Banyak orang mengasosiasikan protein terutama dengan daging, telur, dan susu. Namun, berbagai macam sayuran dapat berkontribusi secara signifikan terhadap asupan protein harian Anda – bersama dengan nutrisi penting seperti serat, vitamin, dan mineral. Memasukkan protein nabati ini sangat penting untuk pemeliharaan otot, fungsi kekebalan tubuh, dan kesehatan secara keseluruhan. Hal ini sangat penting terutama bagi mereka yang mengikuti pola makan vegetarian atau vegan, namun bermanfaat bagi siapa pun yang ingin mendiversifikasi sumber nutrisi mereka.
Kekuatan Protein Nabati
Protein nabati sering kali lebih rendah lemak jenuh dan kolesterolnya dibandingkan protein hewani, dan banyak mengandung antioksidan dan serat. Kuncinya adalah variasi: tidak ada satu sayuran pun yang menyediakan semua asam amino esensial, jadi menggabungkan sumber yang berbeda akan menjamin profil protein yang lengkap.
15 Sayuran Tinggi Protein Teratas
Berikut rincian 15 sayuran yang mengandung banyak protein, beserta cara terbaik memanfaatkannya:
Kacang-kacangan: Sumber Protein
- Edamame (18g protein/cangkir): Kedelai muda ini merupakan sumber protein lengkap, menawarkan serat, zat besi, dan potasium. Nikmati dikukus sebagai camilan atau ditambahkan ke salad dan tumis.

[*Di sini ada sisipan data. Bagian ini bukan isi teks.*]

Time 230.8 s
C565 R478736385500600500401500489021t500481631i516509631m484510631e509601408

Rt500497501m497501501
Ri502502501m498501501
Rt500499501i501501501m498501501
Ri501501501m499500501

- Lentil (18g protein/cangkir): Lentil padat nutrisi dan sangat serbaguna. Gunakan dalam sup, semur, atau sebagai pengganti daging giling dalam masakan seperti pai gembala.
- Kacang Belah (16g protein/cangkir): Makanan pokok kacang-kacangan lainnya, kacang polong unggul dalam sup dan casserole karena teksturnya yang lembut.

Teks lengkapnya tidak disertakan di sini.